Song by Pitbull featuring Akon and David Rush

from the album Global Warming
- Recorded: 2012
- Genre: Dance
- Length: 4:17
- Songwriter(s): Armando C. Perez; Gregor Salto; Danny Mercer; Jackson Morgan; Jencarlos Canela; Aliaune Thaim; Urales Vargas; Tzvetin Todorov; Kizzo;
- Producer(s): Gregor Salto; Tzvetin Todorov; DJ Buddha;

= Everybody Fucks =

"Everybody Fucks" is a song recorded by American rapper Pitbull from his seventh studio album, Global Warming. The song features guest vocals from Akon & David Rush. It is included in the Global Warming album's Deluxe edition as one of the additional bonus tracks. The track was written by Armando C. Perez, Gregor Salto, Danny Mercer, Jackson Morgan, Jencarlos Canela, Aliaune Thaim, Urales Vargas, Tzvetin Todorov, Kizzo and produced by Gregor Salto, Tzvetin Todorov and DJ Buddha. The instrumental of the song was later interpolated on Romanian singer, INNA's 2013 single More than Friends.
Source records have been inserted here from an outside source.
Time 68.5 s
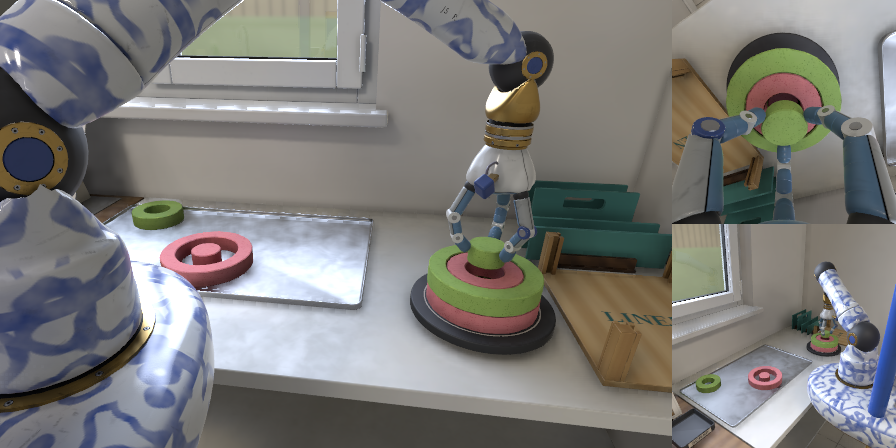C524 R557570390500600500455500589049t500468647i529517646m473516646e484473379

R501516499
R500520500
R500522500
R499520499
The standard song cover carries the explicit title "Everybody Fucks". But in some countries, the song is being marketed as "Everybody F**ks". The track has charted on VG-lista, the official Norwegian Singles Chart.

==Chart performance==
It has charted in VG-lista, the official Norwegian Singles Chart.